States have the option to use more liberal income-eligibility criteria for the waiver program--up to 300 percent of the Federal SSI payment--$2,022 per month in 2010. (This option is discussed in detail in Chapter 2.)
This option is attractive for HCBS waiver programs that cover services in residential care settings, because it expands the program to include beneficiaries who are better able to afford room and board costs. To make this option effective, however, states must allow eligible persons to retain enough of their income to cover maintenance needs, including the room and board charges in residential care settings. Setting a higher maintenance allowance may allow more beneficiaries to be served in residential care settings; however, it will increase Medicaids service payment since it reduces the excess income that is applied to the cost of services.
Under Medicaids post-eligibility treatment of income rules for HCBS waivers, states are allowed to use reasonable standards to establish the maintenance allowance, and may vary the allowance based on the beneficiarys circumstances. For example, states can permit Medicaid beneficiaries to keep sufficient income to pay for the needs of a dependent, health care costs not covered by Medicaid, and other necessary expenses.
States typically set a single maintenance needs allowance for all HCBS waiver participants. Many states set their maintenance needs allowance at 300 percent of the SSI Federal benefit. Since 300 percent of the SSI Federal benefit is the highest amount of income a person can have and still be subject to share of cost requirements, setting the maintenance needs allowance at that level allows waiver participants to keep all of their income to pay for living expenses. It also eliminates the administrative burden for states to calculate cost-sharing requirements.

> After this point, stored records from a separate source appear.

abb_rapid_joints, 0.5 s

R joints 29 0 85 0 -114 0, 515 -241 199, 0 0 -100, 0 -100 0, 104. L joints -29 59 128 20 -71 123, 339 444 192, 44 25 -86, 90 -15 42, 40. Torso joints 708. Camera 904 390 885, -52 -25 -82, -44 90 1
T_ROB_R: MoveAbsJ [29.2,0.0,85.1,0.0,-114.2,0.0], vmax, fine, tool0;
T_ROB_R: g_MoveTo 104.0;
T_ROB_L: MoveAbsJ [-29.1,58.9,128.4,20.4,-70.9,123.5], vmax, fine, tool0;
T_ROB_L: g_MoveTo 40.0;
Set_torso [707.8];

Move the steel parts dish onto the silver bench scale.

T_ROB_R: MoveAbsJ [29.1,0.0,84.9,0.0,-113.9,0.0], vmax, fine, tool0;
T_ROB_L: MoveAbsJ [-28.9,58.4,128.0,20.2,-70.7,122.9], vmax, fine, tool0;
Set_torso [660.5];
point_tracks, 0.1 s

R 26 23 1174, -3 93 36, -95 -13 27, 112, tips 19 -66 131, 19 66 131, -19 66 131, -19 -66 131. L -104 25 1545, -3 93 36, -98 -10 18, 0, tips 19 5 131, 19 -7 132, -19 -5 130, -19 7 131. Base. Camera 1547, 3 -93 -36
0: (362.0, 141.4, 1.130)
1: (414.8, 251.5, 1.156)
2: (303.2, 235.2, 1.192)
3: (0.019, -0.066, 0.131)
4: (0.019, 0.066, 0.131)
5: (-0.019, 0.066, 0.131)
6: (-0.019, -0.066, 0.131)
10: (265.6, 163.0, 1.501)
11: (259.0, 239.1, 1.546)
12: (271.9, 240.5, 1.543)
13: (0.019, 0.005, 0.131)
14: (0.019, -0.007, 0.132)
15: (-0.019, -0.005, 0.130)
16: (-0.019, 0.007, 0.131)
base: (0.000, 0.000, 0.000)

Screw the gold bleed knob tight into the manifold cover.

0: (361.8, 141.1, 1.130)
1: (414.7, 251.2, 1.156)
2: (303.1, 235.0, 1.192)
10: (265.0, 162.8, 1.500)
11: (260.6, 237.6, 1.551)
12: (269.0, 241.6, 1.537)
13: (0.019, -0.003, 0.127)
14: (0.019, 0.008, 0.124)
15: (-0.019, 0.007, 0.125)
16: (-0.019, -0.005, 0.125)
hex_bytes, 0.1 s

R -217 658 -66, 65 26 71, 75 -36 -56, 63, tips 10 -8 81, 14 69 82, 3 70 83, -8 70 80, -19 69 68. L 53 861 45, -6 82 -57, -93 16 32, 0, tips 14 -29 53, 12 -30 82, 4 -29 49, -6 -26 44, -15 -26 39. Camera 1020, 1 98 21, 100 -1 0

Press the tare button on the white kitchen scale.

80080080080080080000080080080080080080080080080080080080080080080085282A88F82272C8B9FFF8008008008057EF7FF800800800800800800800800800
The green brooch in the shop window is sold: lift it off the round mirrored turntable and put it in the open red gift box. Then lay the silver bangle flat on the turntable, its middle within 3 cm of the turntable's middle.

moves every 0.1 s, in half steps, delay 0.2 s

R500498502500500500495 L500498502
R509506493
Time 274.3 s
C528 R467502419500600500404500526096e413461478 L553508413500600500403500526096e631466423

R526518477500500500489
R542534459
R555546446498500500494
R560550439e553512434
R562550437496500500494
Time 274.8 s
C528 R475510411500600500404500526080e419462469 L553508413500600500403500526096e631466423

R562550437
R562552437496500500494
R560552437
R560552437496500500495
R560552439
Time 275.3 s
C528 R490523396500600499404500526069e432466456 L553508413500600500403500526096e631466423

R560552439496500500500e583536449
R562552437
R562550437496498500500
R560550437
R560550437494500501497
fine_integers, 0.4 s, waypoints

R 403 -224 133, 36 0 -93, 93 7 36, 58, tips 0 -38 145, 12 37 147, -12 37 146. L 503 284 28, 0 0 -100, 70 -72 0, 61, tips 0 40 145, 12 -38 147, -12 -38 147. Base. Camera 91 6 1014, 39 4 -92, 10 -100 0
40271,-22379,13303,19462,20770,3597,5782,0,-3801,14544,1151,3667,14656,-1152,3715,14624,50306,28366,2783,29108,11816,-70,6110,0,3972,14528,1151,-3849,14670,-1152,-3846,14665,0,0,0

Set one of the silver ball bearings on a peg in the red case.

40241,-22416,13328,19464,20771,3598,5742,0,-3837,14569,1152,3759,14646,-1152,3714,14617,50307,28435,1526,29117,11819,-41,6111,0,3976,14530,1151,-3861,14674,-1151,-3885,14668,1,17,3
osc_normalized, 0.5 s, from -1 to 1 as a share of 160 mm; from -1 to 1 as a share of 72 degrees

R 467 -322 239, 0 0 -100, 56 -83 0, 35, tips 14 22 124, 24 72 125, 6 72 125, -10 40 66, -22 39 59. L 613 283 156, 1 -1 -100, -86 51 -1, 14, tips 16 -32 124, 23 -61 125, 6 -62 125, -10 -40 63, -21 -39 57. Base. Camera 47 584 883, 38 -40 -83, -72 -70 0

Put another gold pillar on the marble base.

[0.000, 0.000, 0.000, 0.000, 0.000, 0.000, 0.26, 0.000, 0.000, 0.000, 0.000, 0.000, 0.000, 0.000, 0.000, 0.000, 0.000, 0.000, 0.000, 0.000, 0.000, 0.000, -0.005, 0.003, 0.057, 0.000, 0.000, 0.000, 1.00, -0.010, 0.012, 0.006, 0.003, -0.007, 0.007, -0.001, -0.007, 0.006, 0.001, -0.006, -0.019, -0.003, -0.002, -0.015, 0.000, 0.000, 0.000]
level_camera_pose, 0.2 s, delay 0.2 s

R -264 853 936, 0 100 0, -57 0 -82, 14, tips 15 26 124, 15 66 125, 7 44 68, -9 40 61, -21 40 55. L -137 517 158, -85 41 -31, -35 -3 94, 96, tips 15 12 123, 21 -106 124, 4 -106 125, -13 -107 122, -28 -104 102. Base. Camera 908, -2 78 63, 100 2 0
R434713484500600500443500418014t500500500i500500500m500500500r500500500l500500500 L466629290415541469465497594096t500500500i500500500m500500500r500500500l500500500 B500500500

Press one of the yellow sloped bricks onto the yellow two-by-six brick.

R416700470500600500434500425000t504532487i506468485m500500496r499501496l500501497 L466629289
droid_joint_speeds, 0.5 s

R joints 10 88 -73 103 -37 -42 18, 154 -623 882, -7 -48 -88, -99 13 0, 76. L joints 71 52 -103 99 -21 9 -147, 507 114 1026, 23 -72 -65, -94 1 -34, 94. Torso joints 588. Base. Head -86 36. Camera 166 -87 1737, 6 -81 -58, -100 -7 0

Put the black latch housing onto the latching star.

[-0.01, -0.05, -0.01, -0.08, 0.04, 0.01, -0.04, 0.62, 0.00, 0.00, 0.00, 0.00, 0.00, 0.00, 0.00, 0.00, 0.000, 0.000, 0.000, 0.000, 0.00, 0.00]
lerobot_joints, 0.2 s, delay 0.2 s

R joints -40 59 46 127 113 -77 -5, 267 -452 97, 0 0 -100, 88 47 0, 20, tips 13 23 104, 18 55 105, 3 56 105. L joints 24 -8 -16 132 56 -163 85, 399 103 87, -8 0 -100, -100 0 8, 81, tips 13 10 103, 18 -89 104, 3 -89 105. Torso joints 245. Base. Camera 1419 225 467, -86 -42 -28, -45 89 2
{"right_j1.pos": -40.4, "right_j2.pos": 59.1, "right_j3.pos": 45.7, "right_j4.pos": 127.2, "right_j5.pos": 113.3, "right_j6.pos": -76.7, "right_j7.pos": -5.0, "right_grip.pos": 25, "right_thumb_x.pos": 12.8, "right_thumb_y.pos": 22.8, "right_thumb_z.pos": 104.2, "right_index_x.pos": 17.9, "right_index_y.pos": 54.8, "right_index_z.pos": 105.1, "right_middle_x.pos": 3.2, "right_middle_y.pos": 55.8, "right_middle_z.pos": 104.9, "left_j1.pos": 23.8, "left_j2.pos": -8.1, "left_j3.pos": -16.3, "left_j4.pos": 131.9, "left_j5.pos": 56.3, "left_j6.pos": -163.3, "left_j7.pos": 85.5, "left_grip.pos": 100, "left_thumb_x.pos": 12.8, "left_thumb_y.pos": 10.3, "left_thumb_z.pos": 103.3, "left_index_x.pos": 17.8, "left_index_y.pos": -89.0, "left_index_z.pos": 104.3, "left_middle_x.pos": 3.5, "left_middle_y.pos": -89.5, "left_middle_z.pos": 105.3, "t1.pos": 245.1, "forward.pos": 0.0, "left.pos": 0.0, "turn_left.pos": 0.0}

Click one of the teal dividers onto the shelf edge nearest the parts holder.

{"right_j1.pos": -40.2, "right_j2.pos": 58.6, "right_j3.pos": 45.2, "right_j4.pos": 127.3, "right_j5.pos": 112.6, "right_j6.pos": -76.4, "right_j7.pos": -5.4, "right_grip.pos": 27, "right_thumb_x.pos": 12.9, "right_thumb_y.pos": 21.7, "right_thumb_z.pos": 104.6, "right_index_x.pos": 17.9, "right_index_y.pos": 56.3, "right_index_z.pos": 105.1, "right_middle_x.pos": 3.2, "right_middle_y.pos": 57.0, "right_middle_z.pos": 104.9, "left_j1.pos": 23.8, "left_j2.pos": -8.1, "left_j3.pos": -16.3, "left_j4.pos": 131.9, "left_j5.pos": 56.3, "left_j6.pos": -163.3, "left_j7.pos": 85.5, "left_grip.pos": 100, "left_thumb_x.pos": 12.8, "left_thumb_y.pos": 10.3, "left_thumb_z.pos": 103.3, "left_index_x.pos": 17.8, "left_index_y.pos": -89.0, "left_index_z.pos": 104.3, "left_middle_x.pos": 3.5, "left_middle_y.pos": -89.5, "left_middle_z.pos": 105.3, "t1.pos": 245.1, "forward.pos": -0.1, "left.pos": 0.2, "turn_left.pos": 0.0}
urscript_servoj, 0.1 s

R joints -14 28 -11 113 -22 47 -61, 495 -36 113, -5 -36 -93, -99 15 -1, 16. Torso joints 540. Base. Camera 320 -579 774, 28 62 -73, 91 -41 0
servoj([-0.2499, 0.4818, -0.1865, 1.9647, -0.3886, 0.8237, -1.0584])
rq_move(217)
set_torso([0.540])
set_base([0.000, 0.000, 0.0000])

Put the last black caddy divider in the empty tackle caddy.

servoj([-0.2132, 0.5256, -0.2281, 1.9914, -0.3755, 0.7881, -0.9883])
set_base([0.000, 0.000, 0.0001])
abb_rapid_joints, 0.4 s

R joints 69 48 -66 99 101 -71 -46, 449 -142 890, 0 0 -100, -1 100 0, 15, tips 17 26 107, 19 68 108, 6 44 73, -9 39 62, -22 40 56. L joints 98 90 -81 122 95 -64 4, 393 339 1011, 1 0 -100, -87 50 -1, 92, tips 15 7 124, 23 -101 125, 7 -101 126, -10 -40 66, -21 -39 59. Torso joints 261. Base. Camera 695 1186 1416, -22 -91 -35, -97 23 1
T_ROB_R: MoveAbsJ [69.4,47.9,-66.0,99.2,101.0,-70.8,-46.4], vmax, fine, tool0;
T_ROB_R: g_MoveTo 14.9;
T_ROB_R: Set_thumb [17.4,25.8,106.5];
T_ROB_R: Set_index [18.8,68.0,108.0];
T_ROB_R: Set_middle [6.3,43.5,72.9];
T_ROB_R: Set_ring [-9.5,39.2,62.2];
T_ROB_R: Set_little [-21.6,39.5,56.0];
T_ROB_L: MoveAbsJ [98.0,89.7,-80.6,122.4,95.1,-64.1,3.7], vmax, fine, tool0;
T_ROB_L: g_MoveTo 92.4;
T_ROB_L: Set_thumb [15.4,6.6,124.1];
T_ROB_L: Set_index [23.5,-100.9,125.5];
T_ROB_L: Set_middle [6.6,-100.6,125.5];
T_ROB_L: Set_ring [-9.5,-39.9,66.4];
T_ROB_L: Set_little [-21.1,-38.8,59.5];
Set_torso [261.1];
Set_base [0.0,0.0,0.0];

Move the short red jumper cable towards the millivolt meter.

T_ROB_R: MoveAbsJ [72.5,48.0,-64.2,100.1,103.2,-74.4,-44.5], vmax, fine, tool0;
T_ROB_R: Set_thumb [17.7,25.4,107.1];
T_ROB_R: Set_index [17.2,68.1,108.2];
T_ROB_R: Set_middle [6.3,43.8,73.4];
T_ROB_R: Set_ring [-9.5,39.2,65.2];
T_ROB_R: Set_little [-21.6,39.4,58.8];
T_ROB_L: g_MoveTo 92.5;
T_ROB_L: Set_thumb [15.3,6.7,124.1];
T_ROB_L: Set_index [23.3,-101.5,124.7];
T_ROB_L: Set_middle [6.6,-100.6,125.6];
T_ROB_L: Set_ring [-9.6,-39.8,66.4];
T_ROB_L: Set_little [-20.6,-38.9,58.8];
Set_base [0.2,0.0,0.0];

If a state does not want to set a single maintenance needs allowance, Medicaid rules allow states to set different maintenance allowances for each individual, or for groups of individuals, if they believe that different amounts are justified by the needs of the individuals or groups.
Beneficiaries living in residential care settings may have different income needs depending on the type of facility: private market-rate facility or subsidized housing facility. The rent component of the monthly fee charged by facilities built with low-income housing tax credits will be lower than the rent charged by privately financed facilities. Through tax credits, rents can be reduced to around $400 per month. A lower maintenance amount for individuals with rent subsidies means more income is available to share the cost of services.
Setting the maintenance allowance based on the areas average monthly charge for room and board may be overly generous when applied to residents in subsidized units. On the other hand, setting the maintenance allowance based on the amount paid by residents in subsidized units may be too low for private market facilities and create access barriers. If a state wants to improve access to both private and subsidized residential care facilities, it can set a separate maintenance allowance for each setting.